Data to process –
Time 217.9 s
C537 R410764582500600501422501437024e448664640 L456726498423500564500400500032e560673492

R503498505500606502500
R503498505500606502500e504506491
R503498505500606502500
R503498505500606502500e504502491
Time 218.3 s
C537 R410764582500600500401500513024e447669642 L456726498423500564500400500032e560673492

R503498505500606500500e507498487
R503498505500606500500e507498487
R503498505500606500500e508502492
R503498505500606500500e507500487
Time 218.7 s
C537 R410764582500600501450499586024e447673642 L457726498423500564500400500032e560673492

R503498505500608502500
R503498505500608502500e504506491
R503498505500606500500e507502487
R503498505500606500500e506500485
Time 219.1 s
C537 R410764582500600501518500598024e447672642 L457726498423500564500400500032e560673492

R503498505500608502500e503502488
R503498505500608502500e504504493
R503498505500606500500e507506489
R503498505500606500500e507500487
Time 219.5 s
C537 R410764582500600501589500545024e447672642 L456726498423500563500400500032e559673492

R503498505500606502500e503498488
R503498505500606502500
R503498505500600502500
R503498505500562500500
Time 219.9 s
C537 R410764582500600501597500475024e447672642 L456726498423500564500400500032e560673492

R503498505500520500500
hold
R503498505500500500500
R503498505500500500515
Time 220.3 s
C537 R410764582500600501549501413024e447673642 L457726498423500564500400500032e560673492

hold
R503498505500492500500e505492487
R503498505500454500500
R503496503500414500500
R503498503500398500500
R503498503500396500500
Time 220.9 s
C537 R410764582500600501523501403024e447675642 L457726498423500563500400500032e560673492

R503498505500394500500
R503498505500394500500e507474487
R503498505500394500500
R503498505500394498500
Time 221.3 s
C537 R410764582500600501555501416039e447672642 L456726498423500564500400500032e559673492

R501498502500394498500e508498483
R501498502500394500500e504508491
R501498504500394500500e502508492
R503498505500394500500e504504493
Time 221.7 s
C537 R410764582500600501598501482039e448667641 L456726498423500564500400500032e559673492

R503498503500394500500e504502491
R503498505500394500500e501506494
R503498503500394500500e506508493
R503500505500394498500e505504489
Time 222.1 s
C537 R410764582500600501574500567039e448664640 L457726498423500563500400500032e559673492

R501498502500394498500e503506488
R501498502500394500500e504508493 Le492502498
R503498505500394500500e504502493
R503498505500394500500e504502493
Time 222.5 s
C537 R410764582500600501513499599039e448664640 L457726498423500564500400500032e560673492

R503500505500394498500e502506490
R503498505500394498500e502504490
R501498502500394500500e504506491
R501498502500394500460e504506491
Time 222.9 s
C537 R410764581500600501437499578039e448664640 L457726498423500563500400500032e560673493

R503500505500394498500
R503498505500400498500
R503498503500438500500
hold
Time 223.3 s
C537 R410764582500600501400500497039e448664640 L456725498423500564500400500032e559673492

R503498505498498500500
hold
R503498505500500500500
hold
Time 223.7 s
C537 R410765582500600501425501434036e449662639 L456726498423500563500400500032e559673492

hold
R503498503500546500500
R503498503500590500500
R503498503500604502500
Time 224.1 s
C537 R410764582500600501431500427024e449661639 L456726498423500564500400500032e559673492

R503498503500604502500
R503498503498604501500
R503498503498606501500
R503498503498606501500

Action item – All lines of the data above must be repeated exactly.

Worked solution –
Time 217.9 s
C537 R410764582500600501422501437024e448664640 L456726498423500564500400500032e560673492

R503498505500606502500
R503498505500606502500e504506491
R503498505500606502500
R503498505500606502500e504502491
Time 218.3 s
C537 R410764582500600500401500513024e447669642 L456726498423500564500400500032e560673492

R503498505500606500500e507498487
R503498505500606500500e507498487
R503498505500606500500e508502492
R503498505500606500500e507500487
Time 218.7 s
C537 R410764582500600501450499586024e447673642 L457726498423500564500400500032e560673492

R503498505500608502500
R503498505500608502500e504506491
R503498505500606500500e507502487
R503498505500606500500e506500485
Time 219.1 s
C537 R410764582500600501518500598024e447672642 L457726498423500564500400500032e560673492

R503498505500608502500e503502488
R503498505500608502500e504504493
R503498505500606500500e507506489
R503498505500606500500e507500487
Time 219.5 s
C537 R410764582500600501589500545024e447672642 L456726498423500563500400500032e559673492

R503498505500606502500e503498488
R503498505500606502500
R503498505500600502500
R503498505500562500500
Time 219.9 s
C537 R410764582500600501597500475024e447672642 L456726498423500564500400500032e560673492

R503498505500520500500
hold
R503498505500500500500
R503498505500500500515
Time 220.3 s
C537 R410764582500600501549501413024e447673642 L457726498423500564500400500032e560673492

hold
R503498505500492500500e505492487
R503498505500454500500
R503496503500414500500
R503498503500398500500
R503498503500396500500
Time 220.9 s
C537 R410764582500600501523501403024e447675642 L457726498423500563500400500032e560673492

R503498505500394500500
R503498505500394500500e507474487
R503498505500394500500
R503498505500394498500
Time 221.3 s
C537 R410764582500600501555501416039e447672642 L456726498423500564500400500032e559673492

R501498502500394498500e508498483
R501498502500394500500e504508491
R501498504500394500500e502508492
R503498505500394500500e504504493
Time 221.7 s
C537 R410764582500600501598501482039e448667641 L456726498423500564500400500032e559673492

R503498503500394500500e504502491
R503498505500394500500e501506494
R503498503500394500500e506508493
R503500505500394498500e505504489
Time 222.1 s
C537 R410764582500600501574500567039e448664640 L457726498423500563500400500032e559673492

R501498502500394498500e503506488
R501498502500394500500e504508493 Le492502498
R503498505500394500500e504502493
R503498505500394500500e504502493
Time 222.5 s
C537 R410764582500600501513499599039e448664640 L457726498423500564500400500032e560673492

R503500505500394498500e502506490
R503498505500394498500e502504490
R501498502500394500500e504506491
R501498502500394500460e504506491
Time 222.9 s
C537 R410764581500600501437499578039e448664640 L457726498423500563500400500032e560673493

R503500505500394498500
R503498505500400498500
R503498503500438500500
hold
Time 223.3 s
C537 R410764582500600501400500497039e448664640 L456725498423500564500400500032e559673492

R503498505498498500500
hold
R503498505500500500500
hold
Time 223.7 s
C537 R410765582500600501425501434036e449662639 L456726498423500563500400500032e559673492

hold
R503498503500546500500
R503498503500590500500
R503498503500604502500
Time 224.1 s
C537 R410764582500600501431500427024e449661639 L456726498423500564500400500032e559673492

R503498503500604502500
R503498503498604501500
R503498503498606501500
R503498503498606501500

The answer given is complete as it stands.